The state forecast for enrollment in Flagler County schools a year ago was for 13,687 students–not including VPK, but including the 900-odd students who attend Imagine, the charter school in Town Center, and the nearly 200 students who attend iFlagler, the virtual school.
In March, the district was 161 students short of that. It had 13,526 students, even though it had reported 13,854 students to the state in February.
The state’s forecast for the 2025-26 school year is a further decline, to 13,249
“What that is saying is the state anticipates about 400 students to either not enroll with us full time, or to leave us to go with the voucher program,” compared with the year-ago forecast, Moore said.
Students are required to unenroll from the district to take advantage of the voucher program. If a student wants to take a class with the district, the family must contract with the district to pay it directly, or to inform the state to pay the district for the service, “for any school service that you are going to elect to receive from the district if you have withdrawn from us.” But those contracts are not making up for lost dollars.
And it’s not quite any service: students don’t have to pay to participate in athletic or afterschool programs, even though it’s the existing students in brick-and-mortar schools who generate state funding who make those extra curricular activities possible.
In the state’s second funding calculation earlier this year, $10 million was going to be generated for the voucher program in Flagler County. By the third calculation, the number went up to $14 million. “What this is saying is either more students did not select us,” Moore said, “or they left us, or more students who were in the community, already receiving their education in a different way, took the voucher.”
The state puts that money in the district’s budget, then withdraws it. It makes it appear as if the district’s budget has $14 million more than it actually does. But the district will never see that money. Obviously, the district is not losing $14 million. That figure represents the funding for all Flagler County students receiving voucher money, including students who were attending private schools or being homeschool to start with–and had never enrolled in Flagler schools–and are now opting to take the voucher money.
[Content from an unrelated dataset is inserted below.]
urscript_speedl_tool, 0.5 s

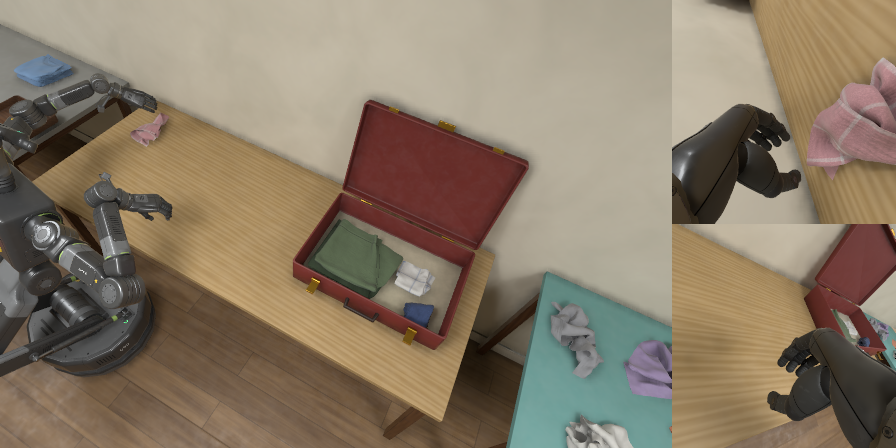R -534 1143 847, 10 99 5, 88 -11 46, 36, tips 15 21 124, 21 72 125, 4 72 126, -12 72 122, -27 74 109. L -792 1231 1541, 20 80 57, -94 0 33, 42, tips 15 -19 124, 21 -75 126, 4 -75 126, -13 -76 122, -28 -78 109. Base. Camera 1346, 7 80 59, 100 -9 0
Moore and O’Brien estimate that number of students at 2,000 or just above that.
But it’s out of that $14 million that the district is directly losing the $2.5 million in funding it could previously count on. This is where it gets critical for the district.
“Our schools are going to experience a decrease in the number of staff that they have on their campus,” Moore said. Curiously, the majority of the withdrawals from schools has taken place in secondary schools–Matanzas High School and Flagler Palm Coast High School–not in elementary schools. Elementary schools’ kindergarten enrollment is lower this year (there’s no data suggesting that kindergarten students are going the voucher route), but other elementary grades are maintaining their numbers.
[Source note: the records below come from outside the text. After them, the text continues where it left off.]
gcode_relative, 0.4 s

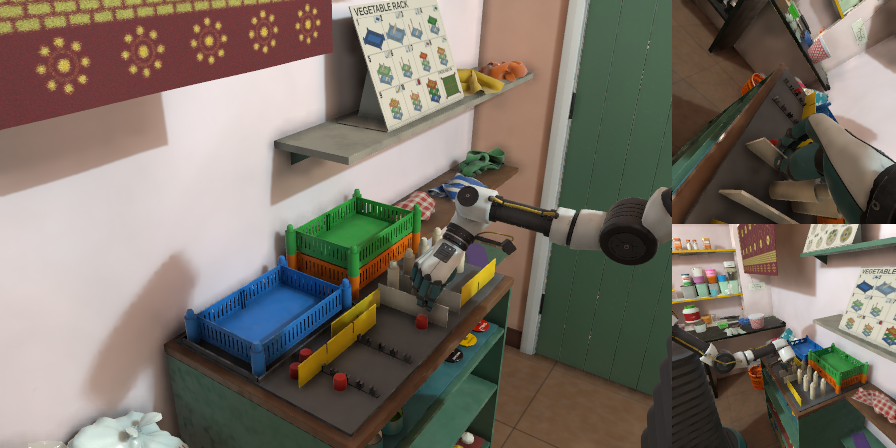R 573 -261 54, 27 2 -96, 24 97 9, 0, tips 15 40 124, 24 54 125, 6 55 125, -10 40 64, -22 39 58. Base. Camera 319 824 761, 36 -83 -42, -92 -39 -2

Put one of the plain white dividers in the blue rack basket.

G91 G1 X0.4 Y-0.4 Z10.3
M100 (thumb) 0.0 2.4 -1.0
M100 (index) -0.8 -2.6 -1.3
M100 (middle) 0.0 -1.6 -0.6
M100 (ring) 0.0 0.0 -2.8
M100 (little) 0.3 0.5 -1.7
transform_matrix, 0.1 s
The drop in enrollment is also affecting federal funding. “We are anticipating this next year to be pretty level funded,” O’Brien said, “but what we do have to do is pull out money for private schools. There’s a proportionate share that goes to our private schools.”
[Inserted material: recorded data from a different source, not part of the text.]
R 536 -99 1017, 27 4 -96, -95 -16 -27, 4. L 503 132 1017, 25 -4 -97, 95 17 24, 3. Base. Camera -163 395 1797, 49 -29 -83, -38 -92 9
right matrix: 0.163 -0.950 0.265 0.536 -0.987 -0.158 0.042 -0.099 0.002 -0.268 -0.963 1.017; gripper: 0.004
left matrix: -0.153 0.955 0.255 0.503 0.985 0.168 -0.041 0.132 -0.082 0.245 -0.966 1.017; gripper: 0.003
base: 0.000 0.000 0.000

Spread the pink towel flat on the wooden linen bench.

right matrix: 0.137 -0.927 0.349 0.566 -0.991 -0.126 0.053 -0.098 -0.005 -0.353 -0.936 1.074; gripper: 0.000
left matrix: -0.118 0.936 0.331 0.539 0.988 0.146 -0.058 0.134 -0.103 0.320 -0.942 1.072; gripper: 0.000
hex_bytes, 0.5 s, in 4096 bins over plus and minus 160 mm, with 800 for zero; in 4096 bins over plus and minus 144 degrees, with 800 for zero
The long-term sustainability of the public school system is in question.
“It’s not about this year. It’s about two years from now, what this will look like. That is what we have to look at and we have to be asking, as a community,” More said. “How do we afford this four years from now, five years from now? What does education look like? What does the standard of education look like three years from now, four years from now? I think right now people are just looking at today, and I’m not thinking about today. I’m definitely thinking about two years from now, three years from now.”